Après deux longues années, on retrouve enfin le David Sarella de Frontière barbare. Embarqué malgré lui dans de nouvelles aventures, il va partir dans l'espace à la recherche de divinités capables de redonner vie à ce rocher désert et inhospitalier qu'est devenu Almoha, l'une des planètes, terres ou contrées récurrentes de l'univers littéraire de Serge Brussolo. Ainsi, après un petit détour dans le cimetière d'avions qui entoure le bunker papal, c'est le sombre espace et Almoha qui attendent David Sarella. Bien évidemment, ce bref intermède dans une jungle d'acier permet à Brussolo de revenir sur certaines de ses obsessions. On croise des engins de guerre qui se réparent et évoluent, et des êtres vivants transformés en véritables hommes-machines, dont les blessures physiques sont bricolées à l'aide de composants électroniques et de pièces mécaniques.

Brussolo ajoute à son discours une touche d'eugénisme et de génétique appliquée à travers cette réflexion sur les enfants qui seraient naturellement soumis à leurs parents et qui ne peuvent se débarrasser de cet esclavage qu'avec un processus d'accession accélérée à l'âge adulte. Cela donne alors de jeunes adultes dont la maturité physique n'a pas la contrepartie des expériences vécues et qui imposent un jeunisme forcé à la société tout entière. July et Kevin, les enfants de David, ont d'ailleurs suivi ce parcours précipité faisant d'eux les rivaux de leur géniteur vieillissant.

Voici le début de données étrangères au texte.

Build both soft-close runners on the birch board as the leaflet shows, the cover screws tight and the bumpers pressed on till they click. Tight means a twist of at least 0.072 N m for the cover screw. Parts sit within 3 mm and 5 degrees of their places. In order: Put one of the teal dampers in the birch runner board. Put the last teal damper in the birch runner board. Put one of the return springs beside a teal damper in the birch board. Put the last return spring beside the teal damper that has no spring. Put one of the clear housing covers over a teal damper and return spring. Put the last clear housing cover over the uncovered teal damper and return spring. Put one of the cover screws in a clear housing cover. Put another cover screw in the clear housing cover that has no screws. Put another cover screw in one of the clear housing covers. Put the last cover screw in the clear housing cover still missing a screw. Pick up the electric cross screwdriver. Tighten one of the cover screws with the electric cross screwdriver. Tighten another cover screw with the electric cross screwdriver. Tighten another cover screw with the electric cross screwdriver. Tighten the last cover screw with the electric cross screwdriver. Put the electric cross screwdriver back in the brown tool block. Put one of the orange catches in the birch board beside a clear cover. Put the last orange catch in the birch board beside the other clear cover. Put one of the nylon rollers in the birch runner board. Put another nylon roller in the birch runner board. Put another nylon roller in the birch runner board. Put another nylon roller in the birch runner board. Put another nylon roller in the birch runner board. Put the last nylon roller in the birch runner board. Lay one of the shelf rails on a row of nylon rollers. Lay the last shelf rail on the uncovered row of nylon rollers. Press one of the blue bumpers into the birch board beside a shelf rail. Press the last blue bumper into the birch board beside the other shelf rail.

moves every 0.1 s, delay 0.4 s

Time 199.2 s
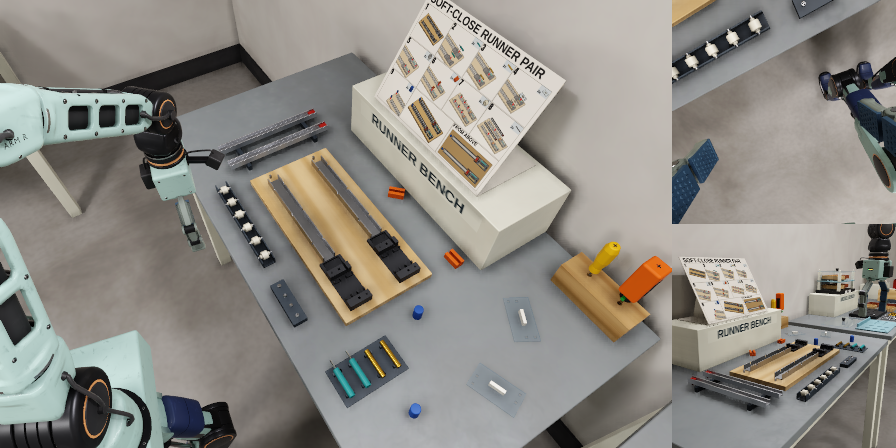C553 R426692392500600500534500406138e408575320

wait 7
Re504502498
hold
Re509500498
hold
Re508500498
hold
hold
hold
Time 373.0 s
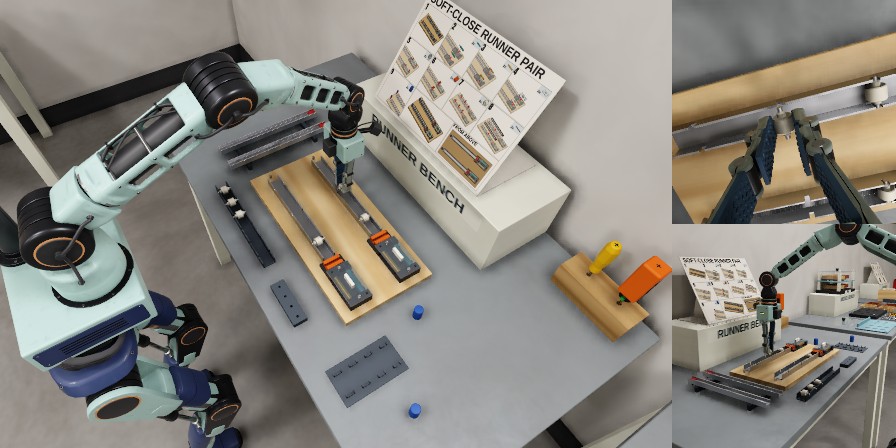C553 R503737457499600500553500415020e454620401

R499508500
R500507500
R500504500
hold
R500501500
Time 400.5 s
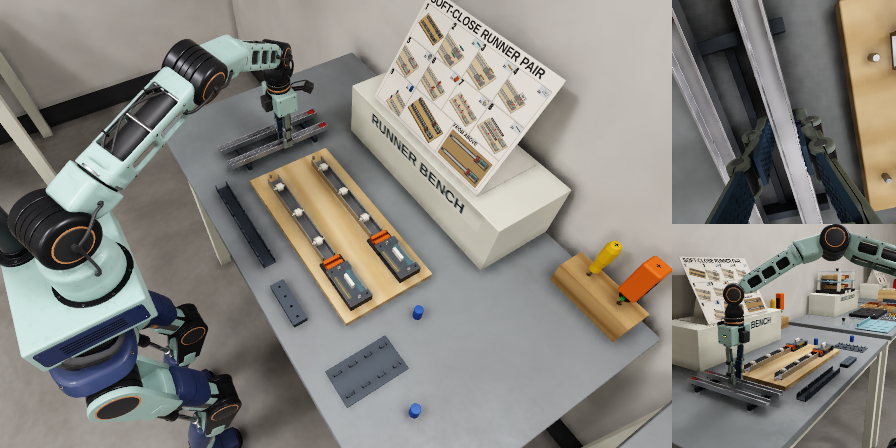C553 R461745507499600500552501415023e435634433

Quant aux trois dieux que David Sarella doit libérer d'une prison haute sécurité, ils ont eux aussi l'allure d'éphèbes et se révèlent bien moins divins qu'ils ne semblent l'être au premier abord. C'est autour de ces personnages que Serge Brussolo fait assaut d'un humour assez rare dans ses œuvres, même si cette légèreté de ton est mâtinée de dérision et d'un certain cynisme.

Comme la plupart des David Sarella appartenant à l'univers de Serge Brussolo, ce Sarella est plus témoin que maître de son destin. Toutes les décisions qui s'imposent à lui sont prises par ceux qui l'entourent, mais il parvient pourtant à échapper à la plupart des dangers mortels qui hantent Almoha et l'imaginaire ô combien fécond de son créateur.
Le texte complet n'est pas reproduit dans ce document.